Consider the cases where input and output run at different rates. If a standard input produces data more slowly than standard output has the capacity to receive it, there’s no problem; output is perfectly happy to run below peak capacity. But if standard input runs faster than standard output, we have a problem. Because we allocate memory for each item we write, if those writeRequest and buffer objects are allowed to pile up, they’ll eventually exhaust our memory and take down the program.

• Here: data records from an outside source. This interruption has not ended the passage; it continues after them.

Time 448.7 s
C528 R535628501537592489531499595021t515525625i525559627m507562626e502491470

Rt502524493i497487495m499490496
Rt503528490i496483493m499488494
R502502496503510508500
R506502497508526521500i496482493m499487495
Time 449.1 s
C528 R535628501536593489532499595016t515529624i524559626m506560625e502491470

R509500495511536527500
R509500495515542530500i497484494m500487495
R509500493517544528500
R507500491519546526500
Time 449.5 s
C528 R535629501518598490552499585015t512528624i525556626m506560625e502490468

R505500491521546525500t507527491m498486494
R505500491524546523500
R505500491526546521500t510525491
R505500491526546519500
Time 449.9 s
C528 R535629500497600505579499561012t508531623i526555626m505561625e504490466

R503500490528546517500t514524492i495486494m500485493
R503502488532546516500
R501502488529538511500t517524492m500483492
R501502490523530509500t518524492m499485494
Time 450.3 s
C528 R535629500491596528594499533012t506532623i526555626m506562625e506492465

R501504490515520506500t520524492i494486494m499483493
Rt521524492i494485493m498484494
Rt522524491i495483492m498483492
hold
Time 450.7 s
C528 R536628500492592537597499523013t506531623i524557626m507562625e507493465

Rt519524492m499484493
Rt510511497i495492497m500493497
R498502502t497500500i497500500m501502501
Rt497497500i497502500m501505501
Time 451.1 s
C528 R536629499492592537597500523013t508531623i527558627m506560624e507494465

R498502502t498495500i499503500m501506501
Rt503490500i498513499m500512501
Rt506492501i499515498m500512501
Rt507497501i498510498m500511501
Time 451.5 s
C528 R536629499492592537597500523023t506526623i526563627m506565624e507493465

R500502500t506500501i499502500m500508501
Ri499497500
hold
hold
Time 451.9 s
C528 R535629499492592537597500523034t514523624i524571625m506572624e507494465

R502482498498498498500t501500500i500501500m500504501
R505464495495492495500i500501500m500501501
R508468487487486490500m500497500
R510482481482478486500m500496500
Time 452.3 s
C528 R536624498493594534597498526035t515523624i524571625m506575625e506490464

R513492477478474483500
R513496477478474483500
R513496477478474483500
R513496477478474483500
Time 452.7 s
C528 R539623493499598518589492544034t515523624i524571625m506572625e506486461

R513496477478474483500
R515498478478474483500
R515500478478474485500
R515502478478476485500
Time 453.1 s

The preferred solution to this problem is backpressure—some way for a downstream processor, like standard output, to tell standard input to slow down until it can work through its backlog. (In some circles, the term backpressure can be used to refer to the backlog itself, rather than the mechanism for dealing with it. For clarity, I’m following the terminology of the Java/Scala Reactive Streams community[44] and will use backpressure to refer to control mechanism that pushes back against excess throughput.)
One way to implement backpressure is to add a method, such as demand(n:Int), to our Pipe trait that a destination pipe would call on the pipe that feeds it to signal how many items it can accept. But that would substantially complicate our code, since the current design doesn’t require a pipe to know where its input comes from. A simpler design that could work well for a single-threaded system like this is to add an Int return value to feed(), or even a Bool, to indicate our ability to consume more items. But even a minimal design for backpressure raises more questions: we then need to actually implement our “slow-down” logic and decide whether to drop elements, buffer them, or somehow control the rate of data upstream.
An alternative approach is to rely on the rate-control mechanisms provided by the operating system, which we’ve already used in other contexts. For example, in Chapter 6, Doing I/O Right, with Event Loops, the system’s TCP connection queue allowed us to buffer incoming connections in a backlog, which can smooth out bursts, and then dump excess connections when the queue is full. Likewise, for straightforward I/O cases, in which reading is usually faster than writing, the blocking I/O functions we’ve used since Chapter 1 provide a natural limit—they prevent us from handling a new line of input until the previous one is done.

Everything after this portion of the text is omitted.